Размышления о Дон Кихоте (Ортега-и-Гассет) - страница 20

Итак, нет никакой необходимости прибегать к изучению сколько-нибудь сложных или метафизических предметов, чтобы понять: вещам свойственно проявляться по-разному. Тем не менее порядок очевидного проявления вещей строго определён, а степени очевидностей равнозначны. Таким образом, третье измерение физических тел дано нам точно с такой же очевидностью, как и два других. И всё же если бы мы обладали исключительно пассивным видением, многие предметы и их качества остались бы для нас навек недоступными.

III

Иволга и ручей

Моя мысль – диалектический фавн, который преследует сущность леса в надежде её постичь, словно резвую нимфу. Ведь ум испытывает почти сексуальное наслаждение, нащупав обнажённую плоть идеи.

Признав за лесом свойство исчезать, ускользать от взора, то есть существовать подспудно, мы далеко не исчерпали весь смысл леса как такового. Если глубинное, потаённое должно для нас как-то существовать, оно неизбежно как-то себя проявит, предстанет перед нами именно в глубинном, подспудном виде.

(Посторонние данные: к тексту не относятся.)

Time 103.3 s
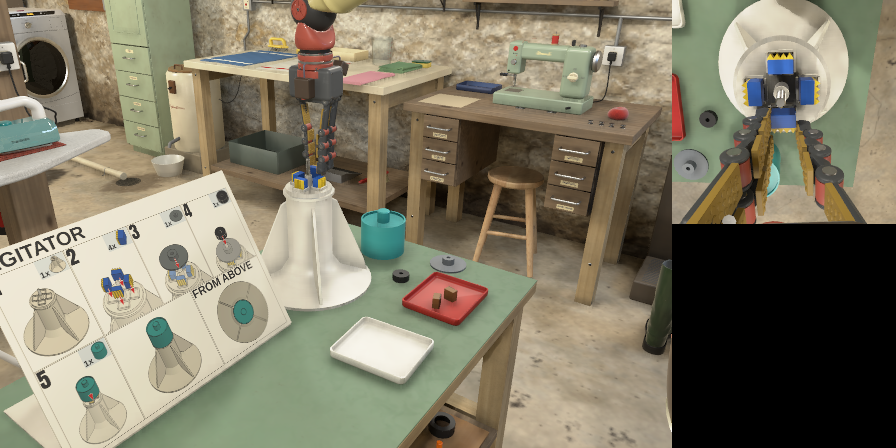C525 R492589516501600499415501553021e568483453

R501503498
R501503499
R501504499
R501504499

Как уже было сказано, глубине самой судьбой суждено проявляться лишь на поверхности. Что же, давайте понаблюдаем, как это происходит.

У моих ног – ручей. Он бежит по кремнистому руслу и то сладко, то жалобно стонет, пряча в свой хрустальный рукав корни могучего дуба. В тёмной его вершине укрылась иволга, воцарившись там, словно королевна у себя во дворце. Её томный, нежный голос напоминает волшебный сколок с чарующей соловьиной трели. Краткий, пронзительный, он вдруг одним мигом заполняет всё доступное слуху лесное пространство. Так порою внезапно в душу нахлынет безысходное чувство скорби.

Теперь я могу отчётливо различить два звука. Но не только их. Ибо они лишь своеобразный пунктир, выделяющийся в силу особой насыщенности на общем фоне других, более слабых шумов и звуков.

Если я отвлекусь на время от пения иволги и от журчания ручья и перенесу внимание на иные, более отдалённые, смутные звуки, я тем не менее вновь различу и иволгин голос, и журчание ручья, текущего по каменистому руслу. Но против ожидания я вдруг нахожу, что они звучат по-другому. Вне сомнений, один из них – прежний голос той же иволги, но он как-то увял, потускнел. Он уже не пронзает воздух с былою силой, не торжествует над лесом, как раньше. Нет, этот звук, будто стыдясь самого себя, звучит робко, бесстрастно. Точно так я различаю уже знакомый говор ручья. Но что же случилось? Лучше б его и вовсе не было слышно! Создаётся впечатление, что источник вот-вот иссякнет. А в общем, я распознаю тот же самый звук, но он стал каким-то прерывистым, жалким, приглушённым. Он так ослабел, что едва-едва доходит до слуха.